Getting that next bit

Our task is create an LFSR that produces WS bits at a time–rather than just one. (WS= Word Size) The question, though, is how shall we do this?

Fig 2: Example LFSR
An example 5-tap LFSR

We’ll use the example LFSR we presented earlier for discussion and as an example along the way. You can see this example in Fig 2 at the right. It’s a simple five stage LFSR, with a feedback equation defined by TAPS=5'b00101.

Let’s begin our development by imagining an infinite stream of (constant) bits in our shift register, sreg. Each of these bits satisfies the relationship given by the Fibonacci GF(2) equation we started with. When we presented this equation, we had bits MSB:0 defined and we just needed to calculate the next bit, MSB+1,

sreg[MSB+1] = ^(sreg[MSB:0] & TAPS);

You may also remember, from the discussion of an example LFSR, that these MSB:0 bits have no required relationship between them–save that they cannot all be zero.

Now let’s see what it will take to calculate bit MSB+2. We can start with our equation for the next bit, and apply it to bits [MSB+1:1] to get bit MSB+2,

sreg[MSB+2]     = ^(sreg[MSB+1:1] & TAPS);

We’ll have to get rid of the reference to sreg[MSB+1], though, before this equation will be useful for us.

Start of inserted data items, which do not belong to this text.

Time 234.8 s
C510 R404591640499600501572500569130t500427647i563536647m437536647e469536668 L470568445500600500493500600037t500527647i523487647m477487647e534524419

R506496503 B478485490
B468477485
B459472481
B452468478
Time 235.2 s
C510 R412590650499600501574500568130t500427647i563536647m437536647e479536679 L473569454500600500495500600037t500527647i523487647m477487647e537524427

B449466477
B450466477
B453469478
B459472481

To get there, let’s split this new equation into two parts.

Fig 3: One more bit
Getting one extra bit from a 5-tap LFSR

The first part will be due to the bits in sreg[MSB:1]. We can represent this part as sreg[MSB:0]&(TAPS<<1). This represents the bits that we already know. You can see this how this would affect our example LFSR in Fig 3. If you compare Fig 3 with Fig 2, you can see how the taps to generate the next bit are the same as the ones shown in Fig 2, save only that they’ve been moved one stage to the left.

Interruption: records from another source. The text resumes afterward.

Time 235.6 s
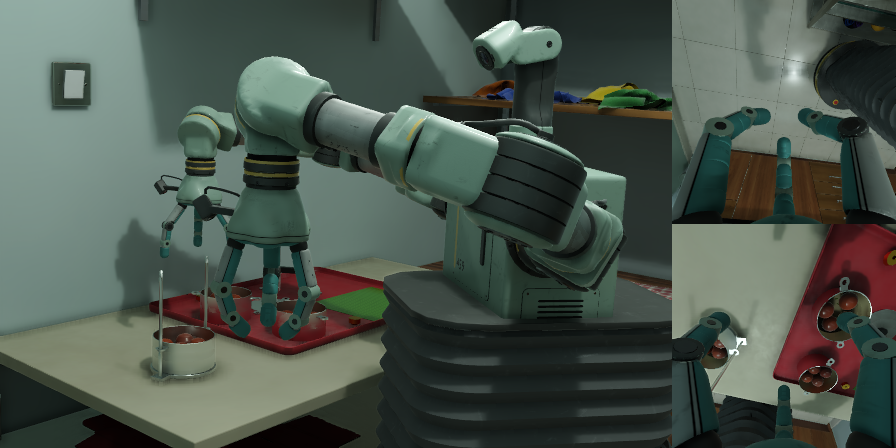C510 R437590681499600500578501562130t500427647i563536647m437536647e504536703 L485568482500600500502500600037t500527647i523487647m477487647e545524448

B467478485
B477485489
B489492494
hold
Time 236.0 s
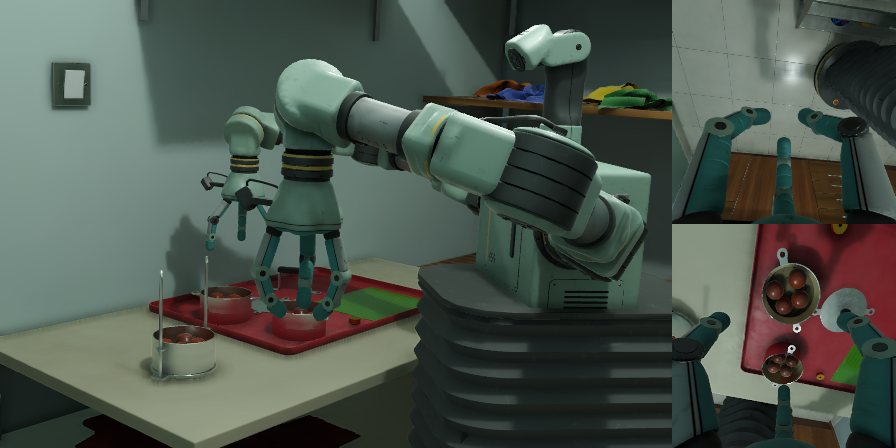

The LFSR in our example is simple enough that we can apply this same technique to even get a second bit from the taps we were given, as Fig 4 below shows.

Fig 4: Two more bits
The second extra bit

Where the example falls apart is when you need to reference a bit that isn’t present in the original shift register. For that, we need to move to the second part of our equation.

This second part, sreg[MSB+1]&TAPS[MSB] will need some work. In this case, though, we already have an equation for sreg[MSB+1] (above). Therefore we can substitute that equation for sreg[MSB+1] into our equation for sreg[MSB+2] in order to get a new expression for sreg[MSB+2] that depends only upon sreg[MSB:0],

sreg[MSB+2]     = ^(sreg & (TAPS<<1)) ^ (TAPS[MSB]&(sreg & TAPS));

Perhaps a picture will explain this better. Consider Fig 5 below.

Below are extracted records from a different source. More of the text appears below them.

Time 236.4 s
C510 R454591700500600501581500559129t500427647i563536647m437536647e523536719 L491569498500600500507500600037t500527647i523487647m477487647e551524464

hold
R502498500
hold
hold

Fig 5: Getting a third bit
Getting a bit not described by the initial register taps

In this figure, you can see the remains of the taps that were being shifted to the left, and a broken reference to a bit that isn’t in our set from MSB:0. However, instead of adding the bit we don’t have, we instead add the equation for that bit. The result is that our new bit, in this example LFSR depends upon three bits from our shift register, instead of just the two.

Let’s simplify this expression a touch further, though. If we take another look at the equation above, we can now use the distributive property to collect our terms. Specifically, we’ll factor out the sreg term to the left, and the values multiplied by the sreg vector together into a new term on the right,

sreg[MSB+2]     = ^(sreg & ( (TAPS<<1) ^ (TAPS[MSB] ? TAPS : 0)));

In this equation, the portion of our expression to the right of the & looks very much like an expression similar to our expression for sreg[MSB+1]. Specifically, this right half expression looks like a vector that, when taken as an inner product with sreg, produces our result–just like the TAPS vector did for sreg[MSB+1]. Even better, this vector is a constant–depending only upon the TAPS parameter. Let’s use this. We’ll define tapv[0] to be our TAPS, and then tapv[1] to be this value.

We can then repeat this derivation. Doing so will reveal a formula for tapv[k+1] based upon tapv[k]. In particular,

tapv[k+1] = (tapv[k] <<1) ^ (tapv[k][MSB] ? TAPS : 0)));

This tapv array is the key we need to build our code below.

A Multi-Step LFSR Implementation

Now that we have an equation for future output bits, it’s time to build our multi-step shift register. Feel free to follow along in the code we’re creating here, as we’ll only discuss the basic highlights below.

Our goal is to extend our origianal Fibonacci LFSR code to output WS bits per clock, where WS is given by a parameter. This means we’ll need to calculate WS-1 more bits than we did the last time. It also means that our shift register, which only used to be LN bits long, will now need to have LN+(WS-1) elements in it. Of these, we’ll use the bottom WS bits as our output bits.

	assign	o_word=sreg[WS-1:0];

But I’m getting ahead of myself. Before we can get to o_word, there’s a lot of other work to be done first.

We’ll start with the equations we just worked out in the last section. We’ll place these tapv[] values into an array of WS elements, each as wide as our underlying LFSR, or LN bits long.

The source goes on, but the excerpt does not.